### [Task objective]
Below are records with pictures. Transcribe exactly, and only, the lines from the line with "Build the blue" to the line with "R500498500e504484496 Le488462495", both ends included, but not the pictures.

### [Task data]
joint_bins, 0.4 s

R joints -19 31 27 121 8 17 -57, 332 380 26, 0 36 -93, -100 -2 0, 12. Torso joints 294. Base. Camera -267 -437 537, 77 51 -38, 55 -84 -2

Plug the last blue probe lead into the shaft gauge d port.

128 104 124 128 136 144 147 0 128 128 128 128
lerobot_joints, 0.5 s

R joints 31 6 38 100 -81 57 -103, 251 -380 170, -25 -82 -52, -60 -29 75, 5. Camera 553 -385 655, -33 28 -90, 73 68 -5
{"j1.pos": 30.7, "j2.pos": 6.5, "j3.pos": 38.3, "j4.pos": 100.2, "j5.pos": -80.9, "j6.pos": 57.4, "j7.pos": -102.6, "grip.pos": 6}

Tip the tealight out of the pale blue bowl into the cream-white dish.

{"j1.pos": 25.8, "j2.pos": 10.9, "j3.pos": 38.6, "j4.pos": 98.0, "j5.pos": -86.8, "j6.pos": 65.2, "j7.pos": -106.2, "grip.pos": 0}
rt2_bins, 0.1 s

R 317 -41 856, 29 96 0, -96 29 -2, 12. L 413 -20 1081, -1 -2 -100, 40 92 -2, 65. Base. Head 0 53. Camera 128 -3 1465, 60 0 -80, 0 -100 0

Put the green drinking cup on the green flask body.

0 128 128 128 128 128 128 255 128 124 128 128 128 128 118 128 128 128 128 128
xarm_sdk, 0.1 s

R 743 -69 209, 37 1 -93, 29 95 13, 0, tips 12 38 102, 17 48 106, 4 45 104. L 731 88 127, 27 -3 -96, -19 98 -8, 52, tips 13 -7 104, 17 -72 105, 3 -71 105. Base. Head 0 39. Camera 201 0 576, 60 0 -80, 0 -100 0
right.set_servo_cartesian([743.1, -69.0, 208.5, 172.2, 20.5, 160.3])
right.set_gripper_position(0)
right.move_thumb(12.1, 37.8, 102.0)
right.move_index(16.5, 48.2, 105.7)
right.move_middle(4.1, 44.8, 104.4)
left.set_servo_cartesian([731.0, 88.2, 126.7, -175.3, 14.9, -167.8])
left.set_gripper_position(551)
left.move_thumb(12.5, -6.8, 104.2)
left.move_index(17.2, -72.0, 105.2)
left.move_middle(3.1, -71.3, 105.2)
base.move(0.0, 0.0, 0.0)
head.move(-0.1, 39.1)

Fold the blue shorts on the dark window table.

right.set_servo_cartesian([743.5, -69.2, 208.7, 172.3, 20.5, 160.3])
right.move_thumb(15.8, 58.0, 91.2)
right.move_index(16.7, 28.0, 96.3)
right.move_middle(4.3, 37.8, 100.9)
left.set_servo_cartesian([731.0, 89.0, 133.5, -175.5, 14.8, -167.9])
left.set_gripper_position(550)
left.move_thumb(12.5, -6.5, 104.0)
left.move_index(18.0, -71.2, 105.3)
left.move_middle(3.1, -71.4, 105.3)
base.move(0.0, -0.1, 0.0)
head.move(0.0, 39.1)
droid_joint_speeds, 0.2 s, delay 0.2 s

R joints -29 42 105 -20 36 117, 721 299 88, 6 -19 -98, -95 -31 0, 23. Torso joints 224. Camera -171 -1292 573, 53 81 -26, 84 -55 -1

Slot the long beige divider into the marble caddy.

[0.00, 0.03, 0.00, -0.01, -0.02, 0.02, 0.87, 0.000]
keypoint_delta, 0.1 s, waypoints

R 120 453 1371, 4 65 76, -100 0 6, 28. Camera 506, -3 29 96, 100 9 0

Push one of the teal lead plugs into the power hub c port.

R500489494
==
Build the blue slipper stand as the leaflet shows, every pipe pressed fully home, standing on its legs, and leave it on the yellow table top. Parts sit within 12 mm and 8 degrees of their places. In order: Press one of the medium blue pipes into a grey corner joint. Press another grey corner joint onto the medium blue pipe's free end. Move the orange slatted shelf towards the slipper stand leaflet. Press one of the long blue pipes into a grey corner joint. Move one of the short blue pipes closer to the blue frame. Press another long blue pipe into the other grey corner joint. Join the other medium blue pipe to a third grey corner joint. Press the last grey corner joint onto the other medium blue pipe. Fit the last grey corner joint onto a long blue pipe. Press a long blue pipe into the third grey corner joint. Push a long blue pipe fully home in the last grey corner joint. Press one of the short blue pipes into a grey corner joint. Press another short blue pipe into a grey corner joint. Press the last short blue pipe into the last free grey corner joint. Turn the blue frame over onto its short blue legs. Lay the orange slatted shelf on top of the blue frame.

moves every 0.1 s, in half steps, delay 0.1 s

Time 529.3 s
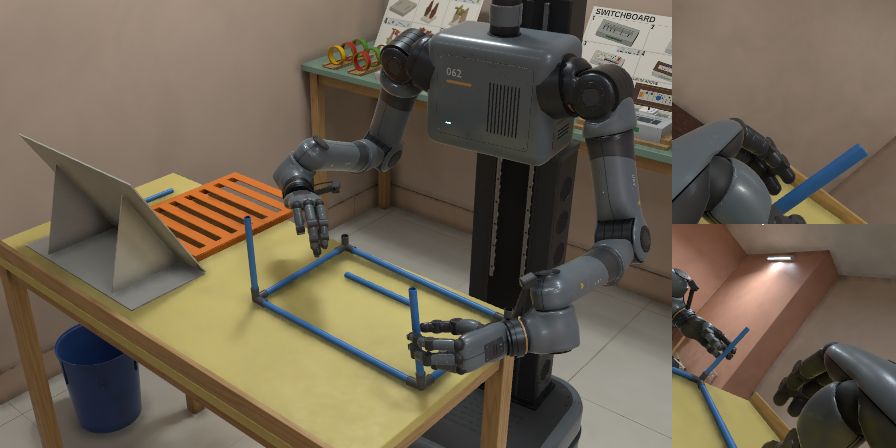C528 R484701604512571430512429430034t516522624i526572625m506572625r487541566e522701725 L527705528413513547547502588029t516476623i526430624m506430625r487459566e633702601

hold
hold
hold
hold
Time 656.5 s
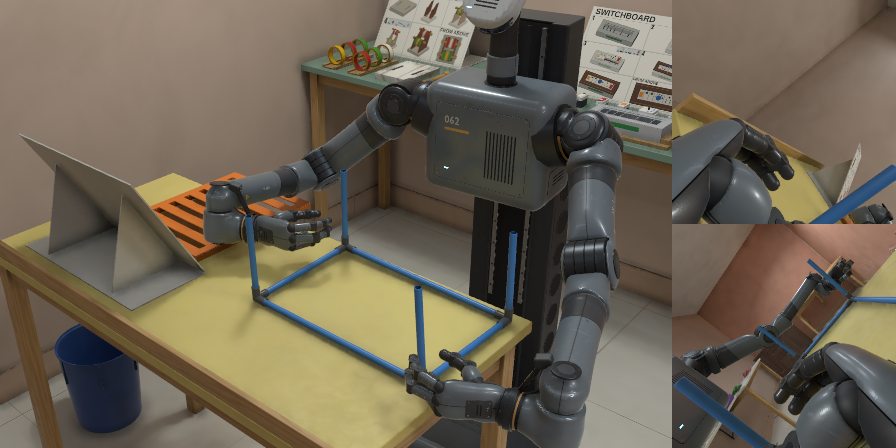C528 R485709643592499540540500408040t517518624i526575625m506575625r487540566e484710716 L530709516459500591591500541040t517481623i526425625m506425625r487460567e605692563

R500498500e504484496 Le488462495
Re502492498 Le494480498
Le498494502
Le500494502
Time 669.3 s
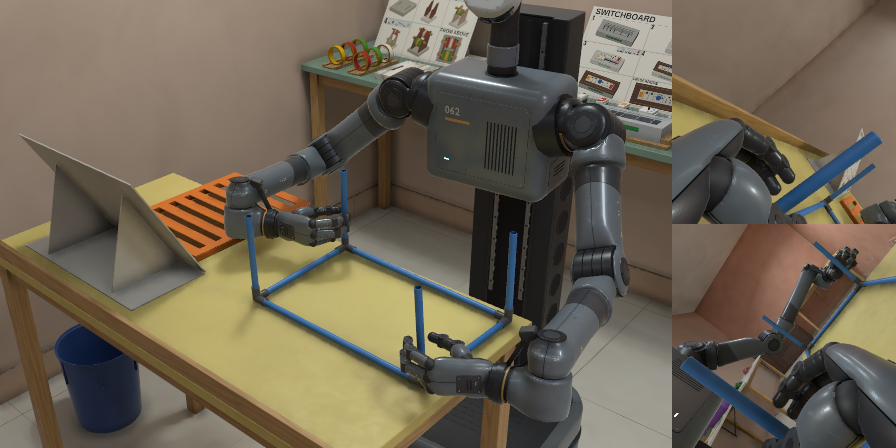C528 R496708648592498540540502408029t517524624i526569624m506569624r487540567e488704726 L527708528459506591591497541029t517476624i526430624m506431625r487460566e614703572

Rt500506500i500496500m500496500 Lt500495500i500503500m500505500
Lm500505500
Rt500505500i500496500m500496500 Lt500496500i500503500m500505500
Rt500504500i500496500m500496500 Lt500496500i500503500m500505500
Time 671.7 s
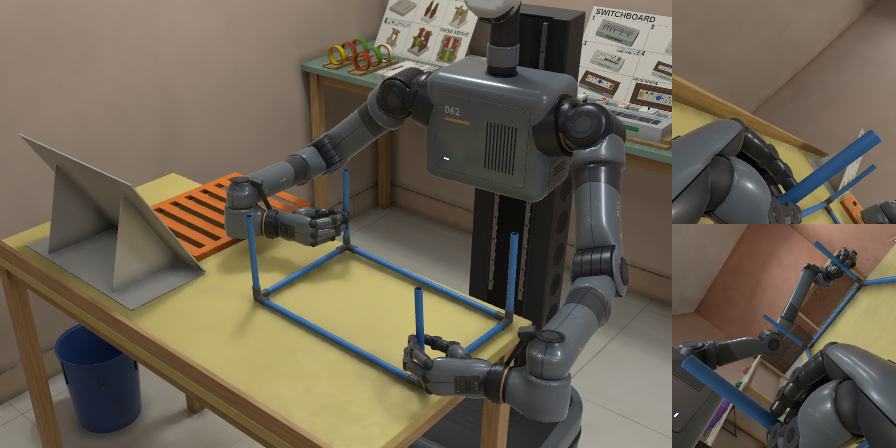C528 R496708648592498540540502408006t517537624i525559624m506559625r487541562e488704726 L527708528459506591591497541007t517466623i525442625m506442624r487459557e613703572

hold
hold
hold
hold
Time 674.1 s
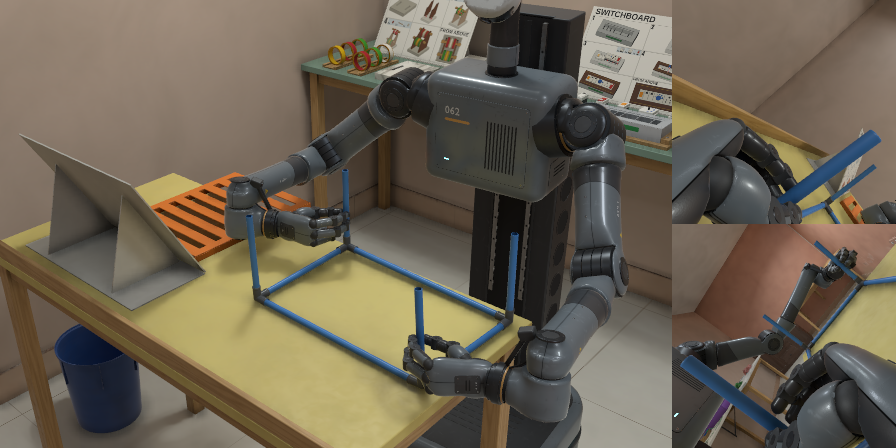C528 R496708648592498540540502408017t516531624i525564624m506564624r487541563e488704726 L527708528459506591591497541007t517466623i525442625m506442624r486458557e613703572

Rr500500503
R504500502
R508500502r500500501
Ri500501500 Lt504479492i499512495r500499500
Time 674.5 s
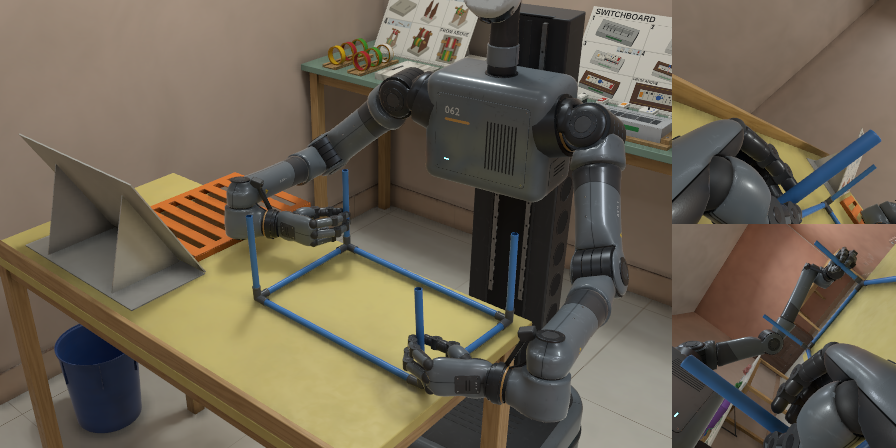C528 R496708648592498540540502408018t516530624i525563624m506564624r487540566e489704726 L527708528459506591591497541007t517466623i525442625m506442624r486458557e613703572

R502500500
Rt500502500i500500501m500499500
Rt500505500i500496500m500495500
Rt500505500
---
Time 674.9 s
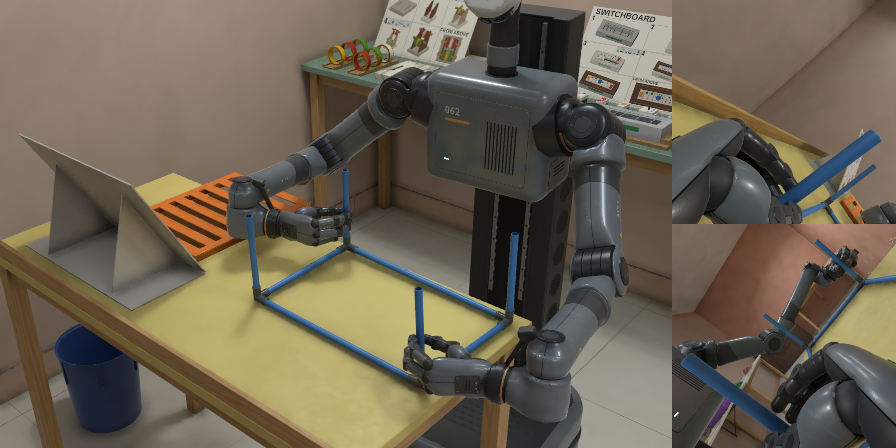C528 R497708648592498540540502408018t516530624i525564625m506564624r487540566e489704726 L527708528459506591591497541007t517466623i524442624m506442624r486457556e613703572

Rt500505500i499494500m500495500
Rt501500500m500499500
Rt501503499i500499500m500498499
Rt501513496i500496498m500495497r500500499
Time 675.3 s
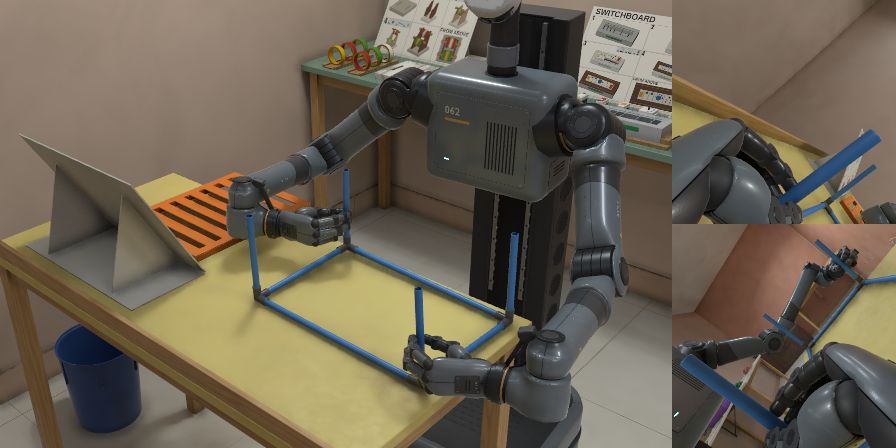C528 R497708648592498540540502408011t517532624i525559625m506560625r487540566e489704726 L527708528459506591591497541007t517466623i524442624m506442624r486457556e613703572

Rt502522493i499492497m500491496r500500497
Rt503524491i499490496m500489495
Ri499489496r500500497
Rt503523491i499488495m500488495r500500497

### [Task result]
Build the blue slipper stand as the leaflet shows, every pipe pressed fully home, standing on its legs, and leave it on the yellow table top. Parts sit within 12 mm and 8 degrees of their places. In order: Press one of the medium blue pipes into a grey corner joint. Press another grey corner joint onto the medium blue pipe's free end. Move the orange slatted shelf towards the slipper stand leaflet. Press one of the long blue pipes into a grey corner joint. Move one of the short blue pipes closer to the blue frame. Press another long blue pipe into the other grey corner joint. Join the other medium blue pipe to a third grey corner joint. Press the last grey corner joint onto the other medium blue pipe. Fit the last grey corner joint onto a long blue pipe. Press a long blue pipe into the third grey corner joint. Push a long blue pipe fully home in the last grey corner joint. Press one of the short blue pipes into a grey corner joint. Press another short blue pipe into a grey corner joint. Press the last short blue pipe into the last free grey corner joint. Turn the blue frame over onto its short blue legs. Lay the orange slatted shelf on top of the blue frame.

moves every 0.1 s, in half steps, delay 0.1 s

Time 529.3 s
C528 R484701604512571430512429430034t516522624i526572625m506572625r487541566e522701725 L527705528413513547547502588029t516476623i526430624m506430625r487459566e633702601

hold
hold
hold
hold
Time 656.5 s
C528 R485709643592499540540500408040t517518624i526575625m506575625r487540566e484710716 L530709516459500591591500541040t517481623i526425625m506425625r487460567e605692563

R500498500e504484496 Le488462495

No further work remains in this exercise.